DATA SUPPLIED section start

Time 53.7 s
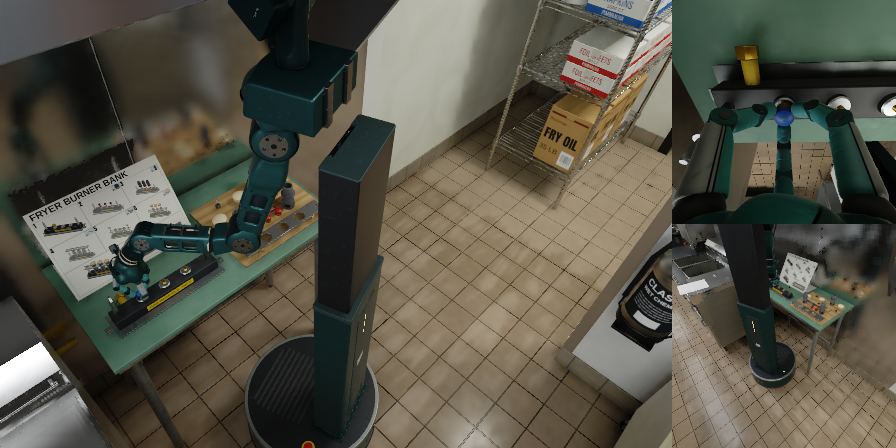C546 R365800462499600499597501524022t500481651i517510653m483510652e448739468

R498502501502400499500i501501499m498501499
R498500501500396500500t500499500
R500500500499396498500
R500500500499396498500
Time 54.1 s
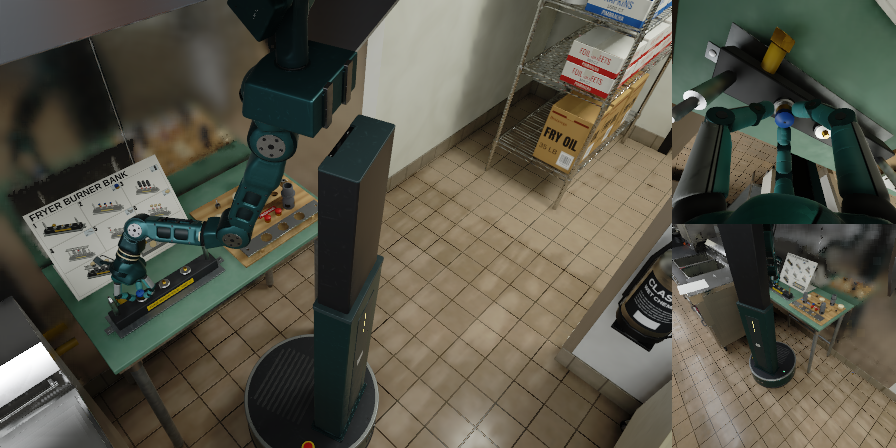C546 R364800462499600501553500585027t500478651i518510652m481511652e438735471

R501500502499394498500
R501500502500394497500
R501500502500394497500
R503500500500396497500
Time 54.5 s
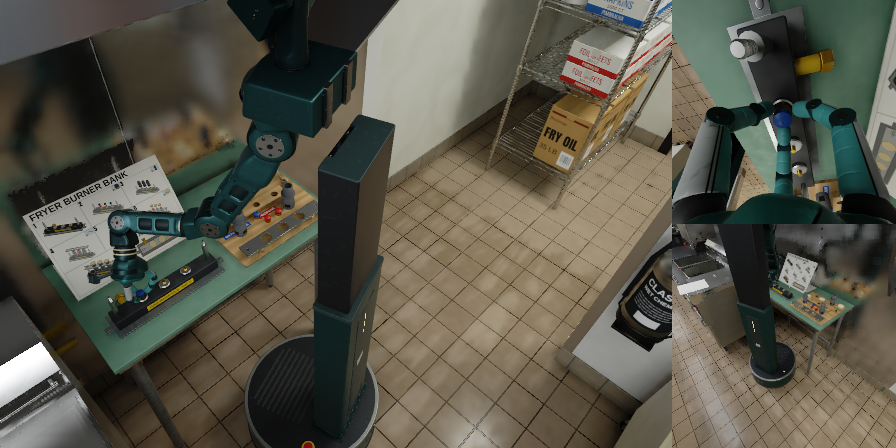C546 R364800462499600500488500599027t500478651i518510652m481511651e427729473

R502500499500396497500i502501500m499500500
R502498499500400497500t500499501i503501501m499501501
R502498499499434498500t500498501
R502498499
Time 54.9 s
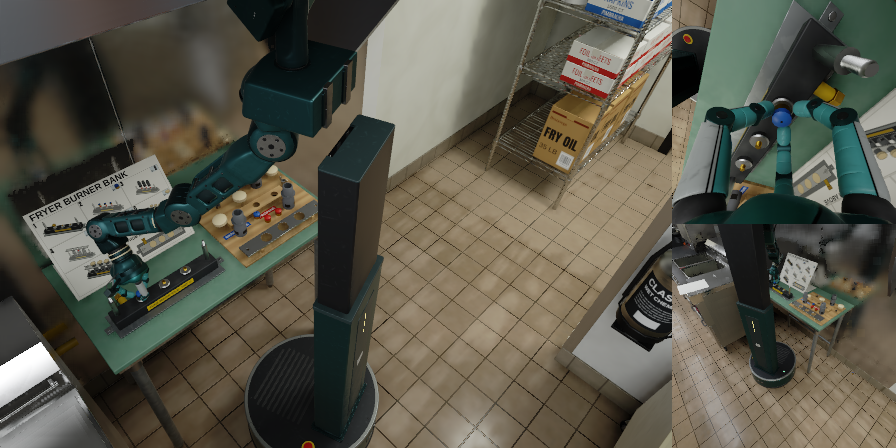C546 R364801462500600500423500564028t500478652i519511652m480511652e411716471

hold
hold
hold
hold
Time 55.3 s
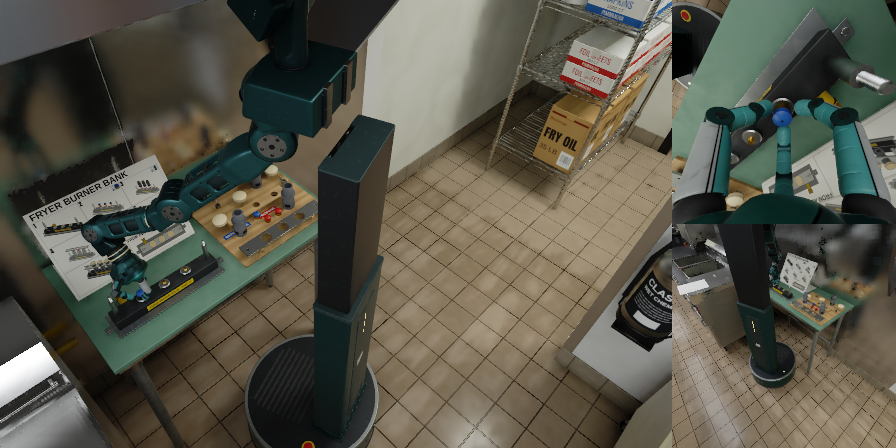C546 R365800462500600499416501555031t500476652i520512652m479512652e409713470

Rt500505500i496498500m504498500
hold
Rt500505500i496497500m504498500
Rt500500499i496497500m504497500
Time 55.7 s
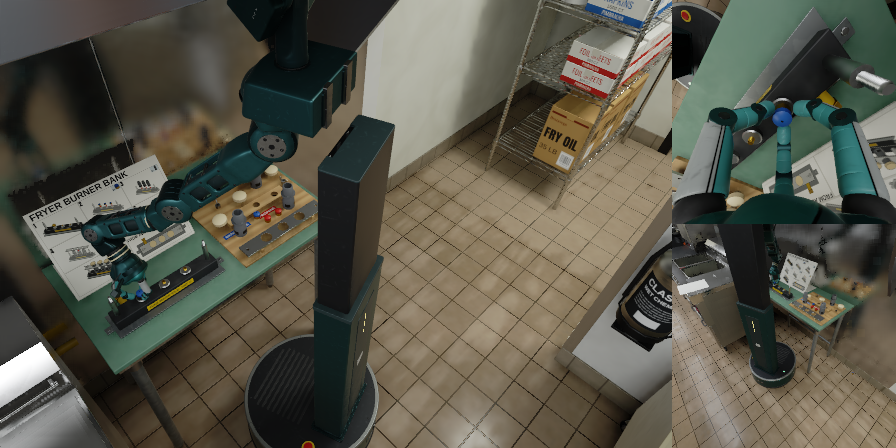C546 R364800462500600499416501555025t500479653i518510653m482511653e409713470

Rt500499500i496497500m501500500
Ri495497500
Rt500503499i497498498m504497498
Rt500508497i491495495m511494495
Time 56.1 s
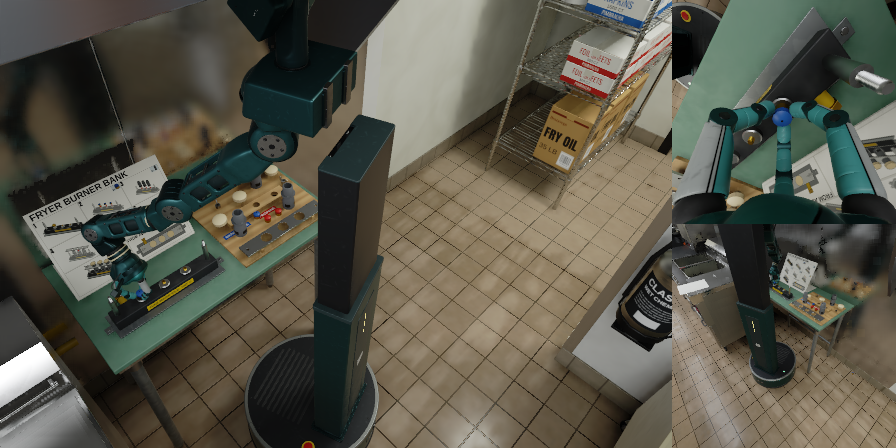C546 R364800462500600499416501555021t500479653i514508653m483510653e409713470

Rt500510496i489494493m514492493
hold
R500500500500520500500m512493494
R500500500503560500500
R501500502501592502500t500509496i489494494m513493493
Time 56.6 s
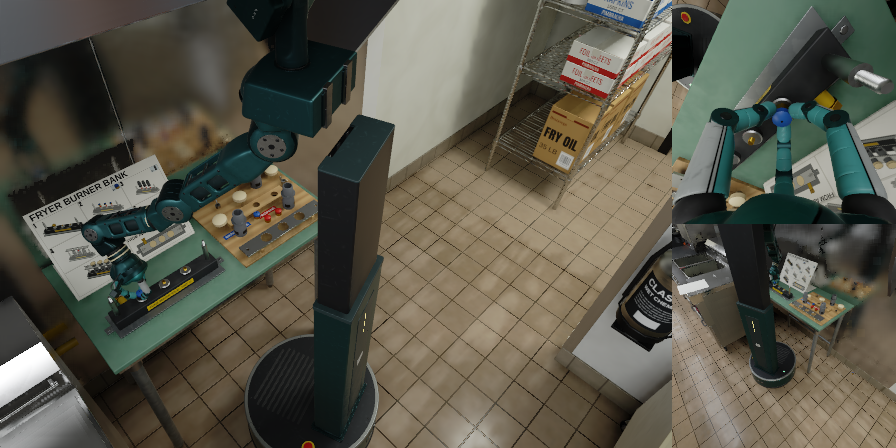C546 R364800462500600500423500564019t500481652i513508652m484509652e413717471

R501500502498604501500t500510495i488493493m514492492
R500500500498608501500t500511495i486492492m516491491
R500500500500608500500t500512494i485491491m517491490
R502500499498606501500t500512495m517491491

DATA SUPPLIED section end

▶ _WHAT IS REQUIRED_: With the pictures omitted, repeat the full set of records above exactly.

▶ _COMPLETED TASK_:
Time 53.7 s
C546 R365800462499600499597501524022t500481651i517510653m483510652e448739468

R498502501502400499500i501501499m498501499
R498500501500396500500t500499500
R500500500499396498500
R500500500499396498500
Time 54.1 s
C546 R364800462499600501553500585027t500478651i518510652m481511652e438735471

R501500502499394498500
R501500502500394497500
R501500502500394497500
R503500500500396497500
Time 54.5 s
C546 R364800462499600500488500599027t500478651i518510652m481511651e427729473

R502500499500396497500i502501500m499500500
R502498499500400497500t500499501i503501501m499501501
R502498499499434498500t500498501
R502498499
Time 54.9 s
C546 R364801462500600500423500564028t500478652i519511652m480511652e411716471

hold
hold
hold
hold
Time 55.3 s
C546 R365800462500600499416501555031t500476652i520512652m479512652e409713470

Rt500505500i496498500m504498500
hold
Rt500505500i496497500m504498500
Rt500500499i496497500m504497500
Time 55.7 s
C546 R364800462500600499416501555025t500479653i518510653m482511653e409713470

Rt500499500i496497500m501500500
Ri495497500
Rt500503499i497498498m504497498
Rt500508497i491495495m511494495
Time 56.1 s
C546 R364800462500600499416501555021t500479653i514508653m483510653e409713470

Rt500510496i489494493m514492493
hold
R500500500500520500500m512493494
R500500500503560500500
R501500502501592502500t500509496i489494494m513493493
Time 56.6 s
C546 R364800462500600500423500564019t500481652i513508652m484509652e413717471

R501500502498604501500t500510495i488493493m514492492
R500500500498608501500t500511495i486492492m516491491
R500500500500608500500t500512494i485491491m517491490
R502500499498606501500t500512495m517491491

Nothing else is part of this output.